Covid in ripresa e la variante Delta ora spaventa

Locatelli: il certificato verde è una strategia inevitabile nei locali chiusi

Mentre continua la discussione sul Gran Pass, nel mondo politico e non solo, tra favorevoli, contrari e quelli a meta’ strada, il Covid riprende forza in Italia, fa registrare un ritorno verso l’alto del numero dei casi e, soprattutto, con la variante Delta frena decisamente la voglia di vacanze. Infatti, proprio la variante Delta e’ alla base delle numerose disdette (del 50% secondo quanto reso noto da Fiavet) che, gli operatori del settore, stanno registrando in questi ultimi giorni.

Il governo prosegue la fase di studio della situazione e nei prossimi giorni, probabilmente nella giornata di martedi’, passera’ alla fase operativa.

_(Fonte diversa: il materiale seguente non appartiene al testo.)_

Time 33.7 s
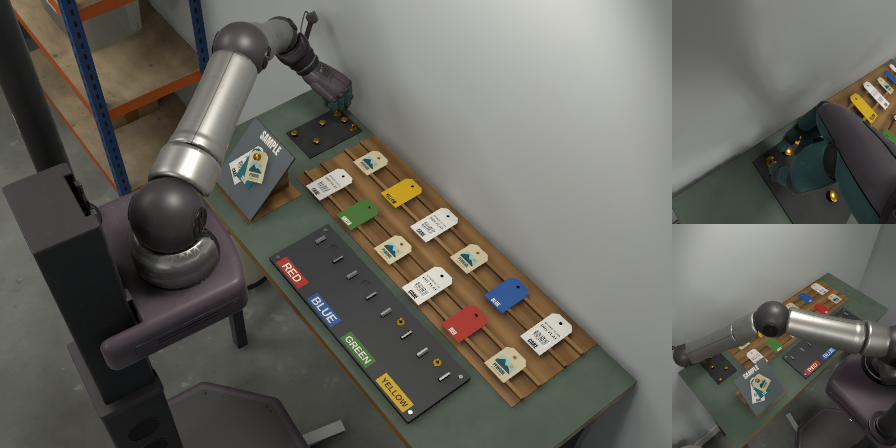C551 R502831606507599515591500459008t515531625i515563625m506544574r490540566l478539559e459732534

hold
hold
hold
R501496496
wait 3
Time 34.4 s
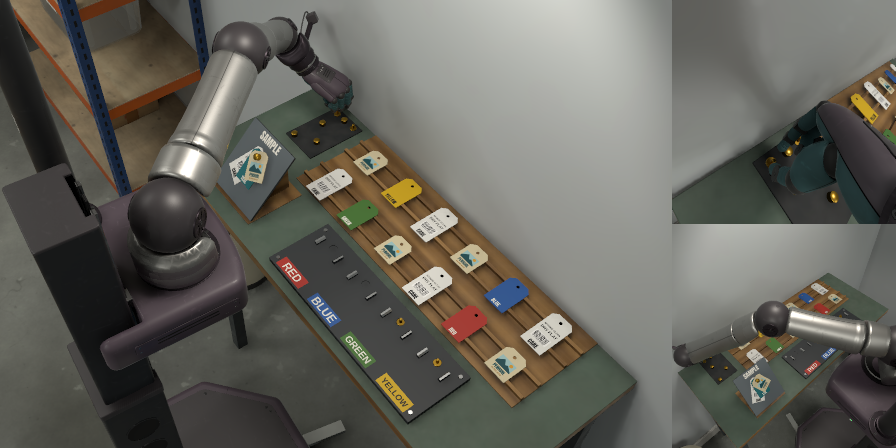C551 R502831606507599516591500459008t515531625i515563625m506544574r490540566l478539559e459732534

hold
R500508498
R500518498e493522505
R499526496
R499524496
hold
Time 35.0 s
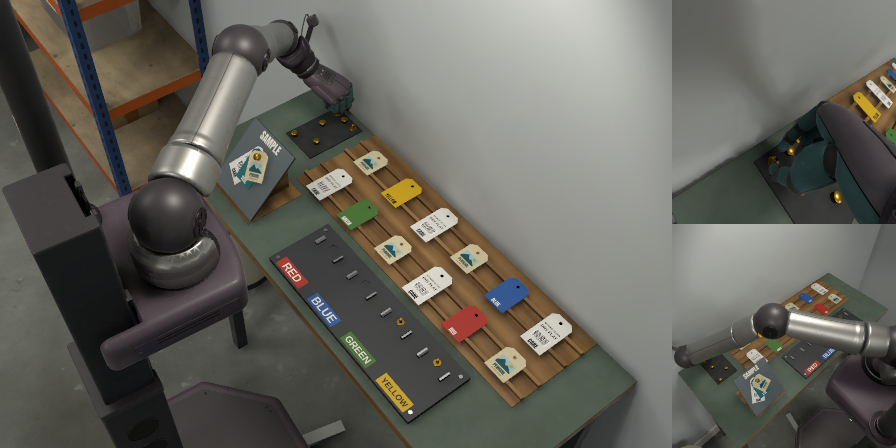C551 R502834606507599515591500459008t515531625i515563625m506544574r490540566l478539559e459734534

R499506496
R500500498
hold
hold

La cabina dii regia, infatti, dovrebbe riunirsi per mettere a punto l’eventuale impiego del Gran Pass. Si tratta di capire, innanzitutto, in quali situazioni utilizzarlo, dagli eventi in genere ai concerti, ai ristoranti al chiuso. Ad accendere i riflettori sull’aumento dei casi e’ il coordinatore del Cts, Franco Locatelli: “I dati indicano una ripresa netta della circolazione virale nel Paese. Anche nelle ultime 24 ore abbiamo avuto un incremento, di circa 300 casi. Come ha documentato la Cabina di regia, l’eta’ mediana dei contagiati e’ 28 anni, dato che dimostra come i contagi siano legati in buona parte alla popolazione giovane in ragione della maggior socializzazione del periodo estivo, un po’ come e’ successo l’anno scorso”.

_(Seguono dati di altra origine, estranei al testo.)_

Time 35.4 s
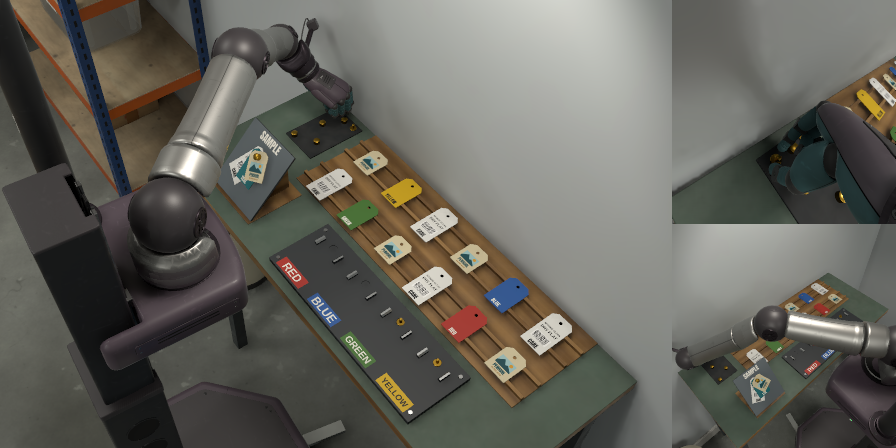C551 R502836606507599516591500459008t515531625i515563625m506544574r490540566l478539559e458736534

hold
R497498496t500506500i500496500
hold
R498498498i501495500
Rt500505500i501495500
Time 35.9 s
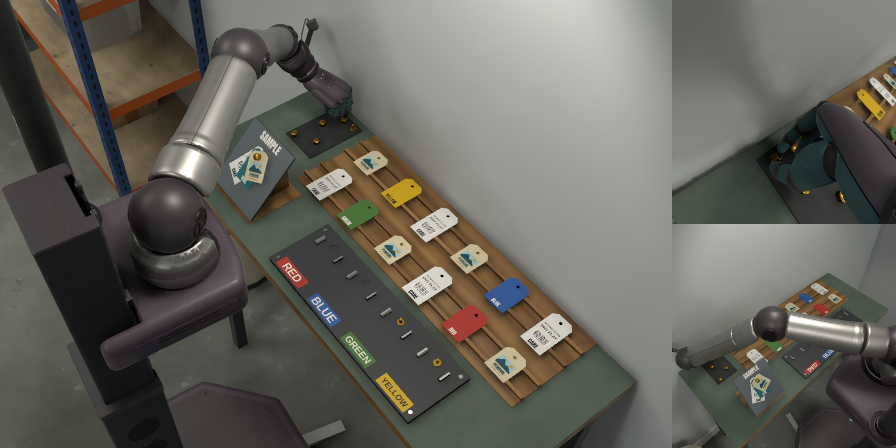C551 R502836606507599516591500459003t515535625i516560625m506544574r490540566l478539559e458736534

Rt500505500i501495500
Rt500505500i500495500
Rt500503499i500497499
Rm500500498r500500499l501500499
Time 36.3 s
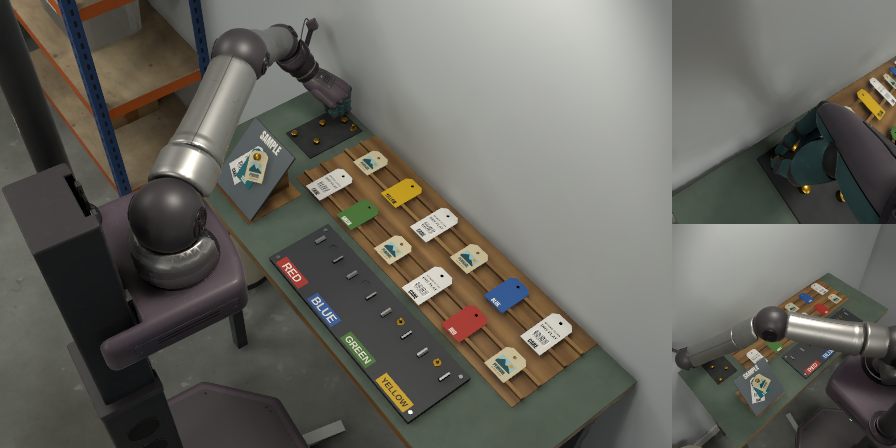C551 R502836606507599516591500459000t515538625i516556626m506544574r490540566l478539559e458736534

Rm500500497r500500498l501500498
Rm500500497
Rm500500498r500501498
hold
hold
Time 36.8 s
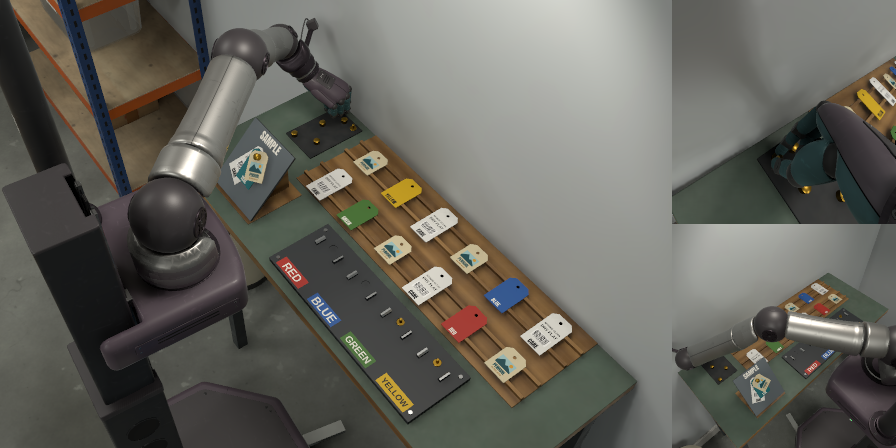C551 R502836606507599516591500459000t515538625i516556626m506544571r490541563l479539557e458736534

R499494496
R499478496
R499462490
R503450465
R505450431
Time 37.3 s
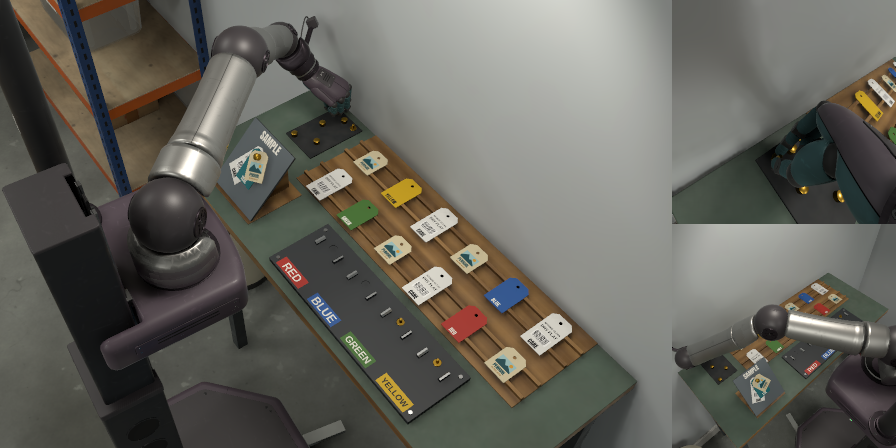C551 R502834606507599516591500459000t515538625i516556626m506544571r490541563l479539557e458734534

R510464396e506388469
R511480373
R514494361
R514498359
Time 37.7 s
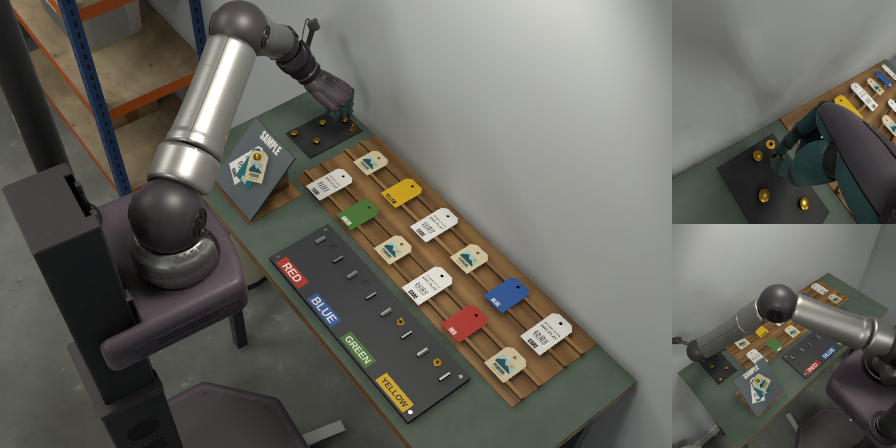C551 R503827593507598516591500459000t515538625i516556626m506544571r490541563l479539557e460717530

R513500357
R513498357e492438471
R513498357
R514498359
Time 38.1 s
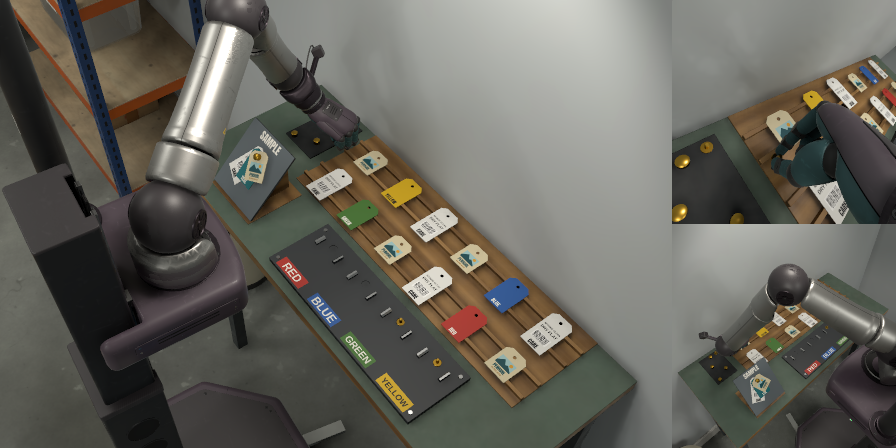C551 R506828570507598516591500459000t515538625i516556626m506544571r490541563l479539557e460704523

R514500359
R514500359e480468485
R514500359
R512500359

Sull’aumento dei casi Covid legato ai campionati europei di calcio, Locatelli sottolinea che “si cominciano a osservare e probabilmente ne vedremo di piu’. Del resto, e’ ben noto che l’incubazione del virus dura tra i 5 e i 7 giorni. Gli assembramenti e gli affollamenti hanno favorito la circolazione virale. Basta pensare anche ai focolai legati ai quarti e semifinali a Roma”.

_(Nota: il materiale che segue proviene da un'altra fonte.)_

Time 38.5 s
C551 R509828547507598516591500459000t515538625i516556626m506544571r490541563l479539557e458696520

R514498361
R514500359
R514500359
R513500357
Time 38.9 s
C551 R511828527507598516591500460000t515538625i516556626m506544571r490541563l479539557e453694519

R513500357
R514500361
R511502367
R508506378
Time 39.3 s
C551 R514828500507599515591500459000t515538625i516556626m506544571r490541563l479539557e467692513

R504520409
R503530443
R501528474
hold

Locatelli interviene anche sul capitolo Green Passa: “Credo che vadano fatte scelte per contrastare la ripresa della circolazione virale. Dare accesso a determinate attivita’ a chi e’ stato vaccinato, o comunque ha il certificato verde, e’ una strategia inevitabile. Penso a concerti, grandi eventi, stadi, cinema, teatri, piscine palestre. In questi casi e’ fuori discussione la necessita’ del documento. Premesso che la scelta spetta al decisore politico – sottolinea Locatelli – a titolo personale, dico che va considerato seriamente anche il Green Pass per mangiare al chiuso nei ristoranti. Peraltro, chi esita a tornare nei ristoranti credo che lo farebbe con piu’ tranquillita’ sapendo che vi hanno accesso persone con il certificato”.